How therapists avoid arguments

Emotions can run high in therapy sessions, but disagreements don't have to escalate into brawls. We asked members of Psychology Today's Therapy Directory (psychologytoday.com) about how they deal with provocation.

Silence Is Golden

"I try to contain myself and say nothing for a while. If it is clear that my patient is forcing the heat, I will reflect back their behavior with something like 'I wonder if you are trying to provoke me.' The point is to respond to the aggression but try to direct awareness to what is motivating it." —Gibbs A. Williams New York, N.Y.

Putting a Foot Down

"It's important, especially as a female, to hold my ground and not allow the client to bully.

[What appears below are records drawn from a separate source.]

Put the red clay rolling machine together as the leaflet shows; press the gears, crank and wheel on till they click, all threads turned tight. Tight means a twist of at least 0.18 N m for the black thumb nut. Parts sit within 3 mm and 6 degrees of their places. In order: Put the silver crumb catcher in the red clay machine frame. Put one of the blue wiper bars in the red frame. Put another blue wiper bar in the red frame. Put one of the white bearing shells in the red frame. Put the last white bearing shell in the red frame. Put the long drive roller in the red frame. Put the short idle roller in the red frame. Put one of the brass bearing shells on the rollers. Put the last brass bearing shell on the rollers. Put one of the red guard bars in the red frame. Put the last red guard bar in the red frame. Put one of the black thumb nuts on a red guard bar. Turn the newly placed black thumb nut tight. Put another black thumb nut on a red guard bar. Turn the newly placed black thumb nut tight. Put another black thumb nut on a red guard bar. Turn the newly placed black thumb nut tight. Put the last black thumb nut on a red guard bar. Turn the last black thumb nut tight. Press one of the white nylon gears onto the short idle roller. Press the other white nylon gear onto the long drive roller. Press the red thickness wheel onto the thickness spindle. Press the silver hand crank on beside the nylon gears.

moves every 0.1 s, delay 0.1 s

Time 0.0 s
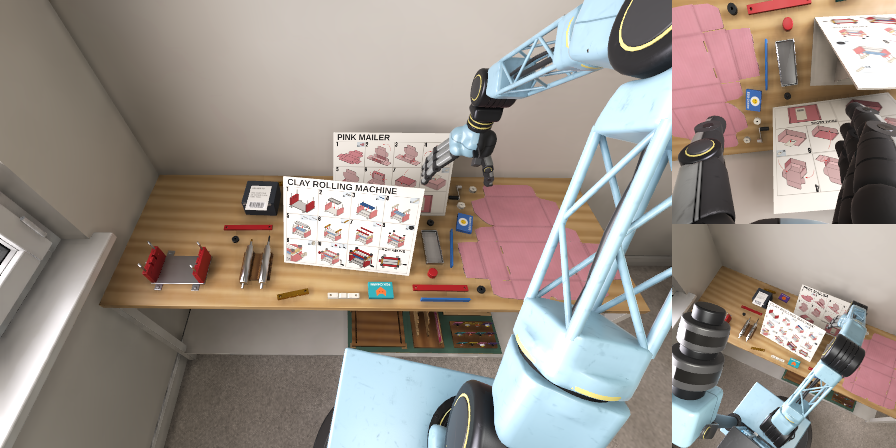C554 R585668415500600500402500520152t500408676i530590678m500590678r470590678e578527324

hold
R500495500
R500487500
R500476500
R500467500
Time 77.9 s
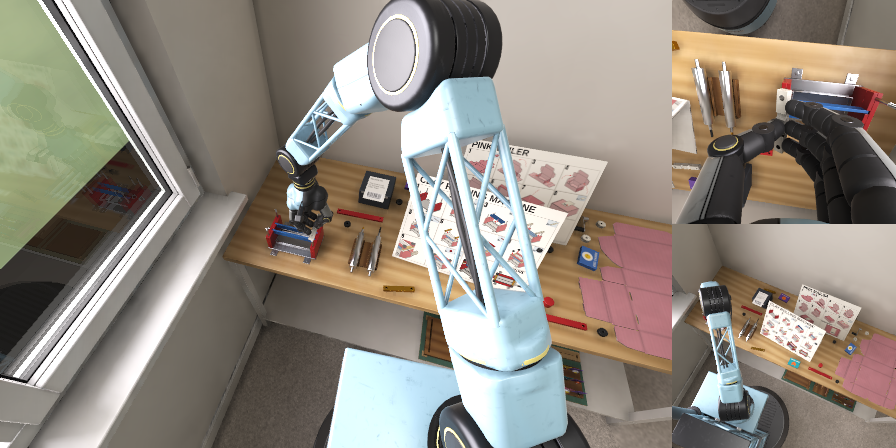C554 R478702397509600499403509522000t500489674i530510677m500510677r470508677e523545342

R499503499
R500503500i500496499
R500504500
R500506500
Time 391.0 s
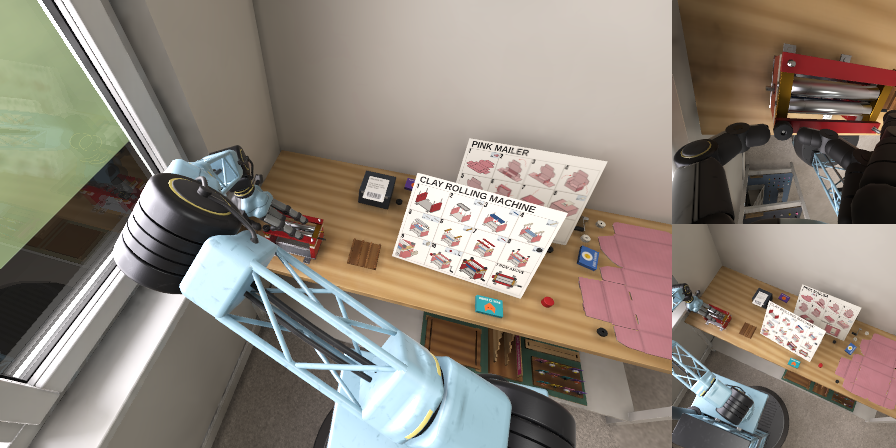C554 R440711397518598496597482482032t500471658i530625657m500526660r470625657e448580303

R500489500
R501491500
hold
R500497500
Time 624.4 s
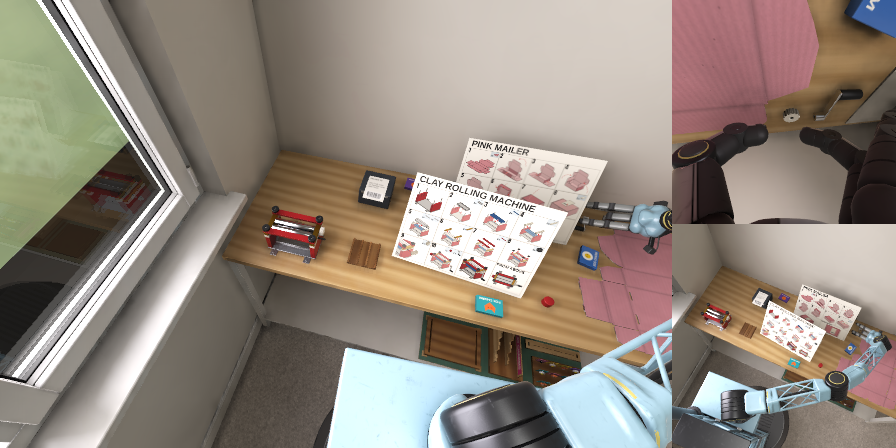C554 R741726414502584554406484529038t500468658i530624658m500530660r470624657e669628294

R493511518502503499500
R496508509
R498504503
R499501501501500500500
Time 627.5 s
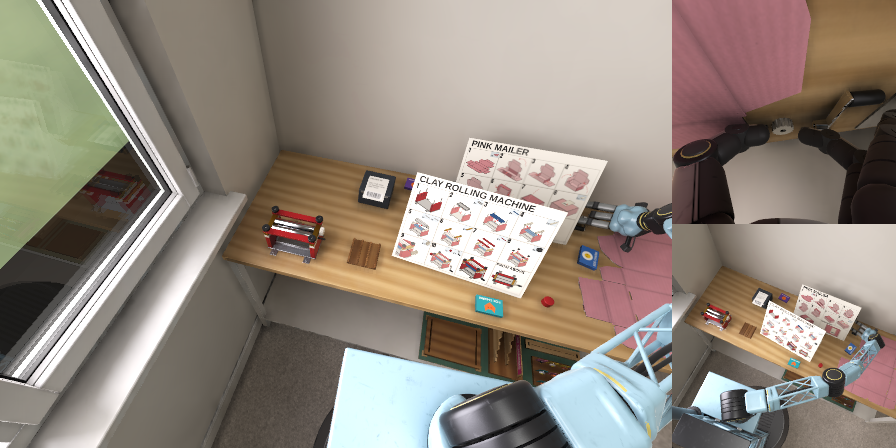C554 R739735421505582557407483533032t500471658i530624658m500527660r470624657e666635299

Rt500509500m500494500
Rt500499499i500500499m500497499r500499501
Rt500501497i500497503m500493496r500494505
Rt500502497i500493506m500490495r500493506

I have worked with some narcissistic men who are rude and continually interrupt. Therapy is railroaded if the client takes over or is allowed to throw zingers in the room without processing this dynamic." —Ann Pultz Kramer Temecula, Calif.

Let It Sink In

"If someone disagrees with an interpretation, I will usually let it go, because chances are on some level they heard me. I really think some patients are trying to see if the therapist will respond rationally rather than emotionally." —Anne Rettenberg New York, N.Y.

Take a Time Out

"I dim the lights and deftly move them to traditional psychoanalysis where they can simply talk, or argue, with themselves. That works. If it didn't, then I'd simply say, 'Why don't we continue in the next session?' Ending the session would give the client a chance to self-reflect and save face, and give me a chance to define my boundaries." —Madhu Sameer Fresno, Calif.